Face à ce triomphe, dissimulera-t-on notre déception envers l’autre volume ? La prise de son distante, voilée et anémiée de l’ample vaisseau de Sainte-Catherine contraste avec la puissance et la variété des ressources, taxant le panache qu’on attend des pages spectaculaires. La Toccata BWV 564 y perd une part de son élan (2’31, terne départ à la mesure 32) sans abdiquer son aplomb ancré dans le Principal 32’ ni son abyssal contre-ut au pédalier. Mêmes sensations fortes pour le Wir glauben all in einen Gott grondant sur le Posaune en 32’. On se demande si la Fugue BWV 575, parcourue avec une rhétorique un peu morne, n’aurait pas mérité une autre fougue, tel le crépitement de Vernet à Saint-Vincent de Lyon. La registration caviteuse au début du Praeludium BWV 549a n’atteint pas la même profondeur que Bernard Foccroulle à la voisine Jacobikirche (Ricercar), lequel conférait à la Fugue une envolée moins pesante et un dessin plus net, comme si l’interprète allemand se trouvait encombré par les frasques de la résonance et une mécanique inertielle qui brime le vitalisme désirant. S’en dégage une intelligence désabusée, comme rancie par les lignes de Schopenhauer. Et pourtant on apprécie le zèle que Jörg Halubek inculque au Prélude et Fugue en ut majeur, même si les micros en épaississent la trame. Dans un tel écrin translucide, on n’est pas certain que le BWV 912a fasse meilleur effet aux tuyaux qu’au clavecin.
La série des Neumeister, parfois écartée des intégrales, évidemment celles antérieures à leur exhumation, rencontra d’intéressantes interprétations avec Werner Jacob à Arlesheim (EMI) ou Peter Hurford à l’Augustinerkirche de Vienne (Decca) peu après leur redécouverte. Dans l’absolu, on se fiera à Kay Johannsen à Waltershausen (Hännsler), et récemment aux époux Lebrun à Ebersmunster (Monthabor) qui bénéficient d’une flagrante audiophilie à l’appui de leur éloquente lecture. Leur charisme n’est pas l’atout de la proposition de Berlin Classics, desservie par une perspective falote et cotonneuse.
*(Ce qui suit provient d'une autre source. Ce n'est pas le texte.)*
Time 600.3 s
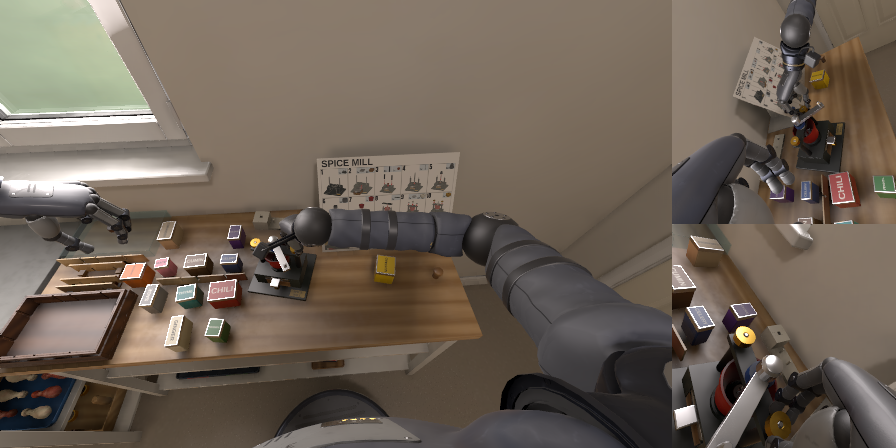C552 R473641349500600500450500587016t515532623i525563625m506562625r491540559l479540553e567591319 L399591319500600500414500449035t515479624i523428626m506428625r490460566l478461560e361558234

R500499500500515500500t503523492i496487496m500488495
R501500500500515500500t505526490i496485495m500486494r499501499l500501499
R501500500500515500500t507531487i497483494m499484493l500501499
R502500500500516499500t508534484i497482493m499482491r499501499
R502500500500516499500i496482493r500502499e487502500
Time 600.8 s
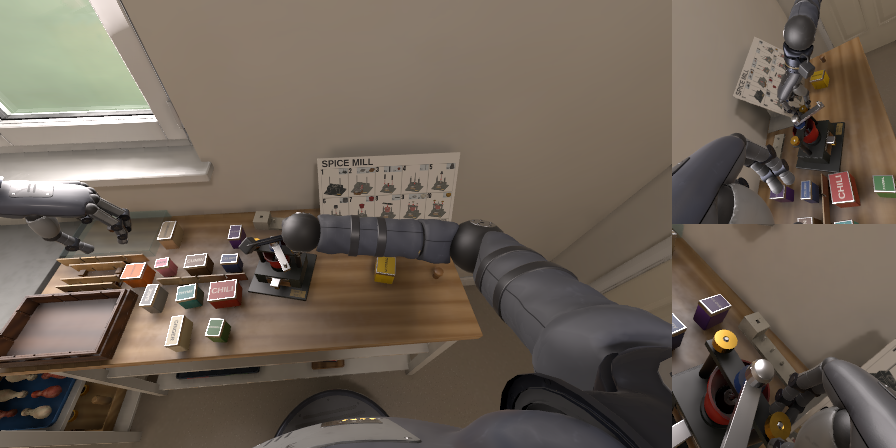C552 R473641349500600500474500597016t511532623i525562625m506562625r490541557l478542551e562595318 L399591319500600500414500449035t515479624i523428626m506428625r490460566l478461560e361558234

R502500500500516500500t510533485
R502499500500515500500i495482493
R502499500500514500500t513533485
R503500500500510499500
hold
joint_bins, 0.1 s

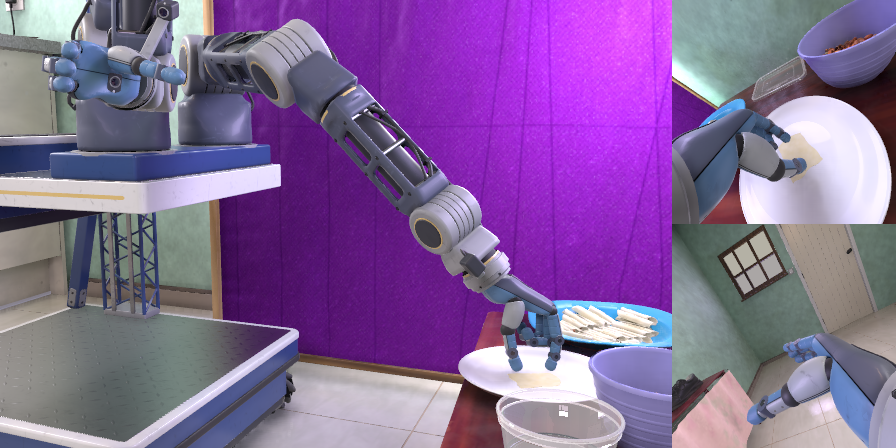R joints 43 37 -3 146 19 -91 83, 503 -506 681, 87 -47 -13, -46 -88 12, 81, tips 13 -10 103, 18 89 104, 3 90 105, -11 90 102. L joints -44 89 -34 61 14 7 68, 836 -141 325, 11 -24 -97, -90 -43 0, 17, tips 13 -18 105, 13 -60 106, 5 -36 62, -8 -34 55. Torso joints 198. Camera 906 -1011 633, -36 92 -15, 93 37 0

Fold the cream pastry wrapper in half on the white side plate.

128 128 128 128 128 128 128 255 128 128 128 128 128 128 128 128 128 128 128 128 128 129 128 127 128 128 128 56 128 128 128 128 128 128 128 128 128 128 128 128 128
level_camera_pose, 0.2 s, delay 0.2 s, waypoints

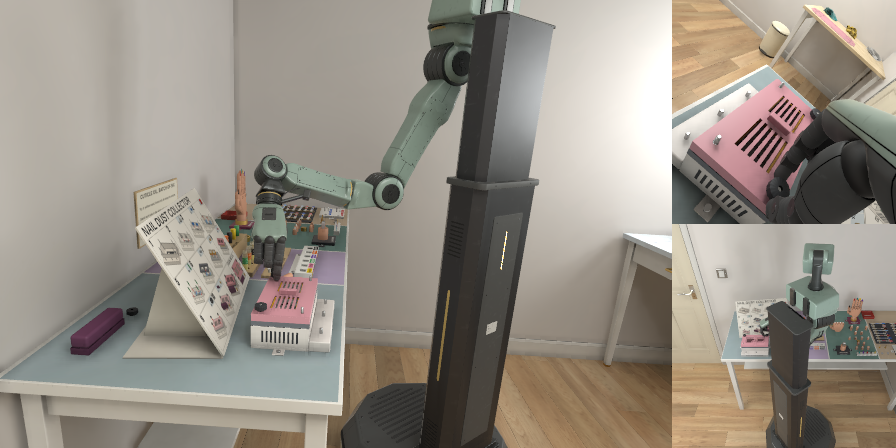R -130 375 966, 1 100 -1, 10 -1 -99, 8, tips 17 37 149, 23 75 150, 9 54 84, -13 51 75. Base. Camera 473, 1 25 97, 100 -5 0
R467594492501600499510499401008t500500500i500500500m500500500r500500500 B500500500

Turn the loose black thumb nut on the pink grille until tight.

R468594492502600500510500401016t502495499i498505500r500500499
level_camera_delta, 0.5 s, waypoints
Grand dommage car l’éventail de registrations et le soin de Jörg Halubek manifestement inspiré par ce cahier méritaient des conditions plus avenantes. Pas au point de se détourner de ce double-album hambourgeois, mais à choisir on privilégiera l’autre, magnifiquement capté, celui avec la couverture au parapluie : il nous sert un Orgelbüchlein et des Choralpartiten d’un émérite niveau, qui motivent notre attrait pour les futures étapes de cette intégrale bienvenue.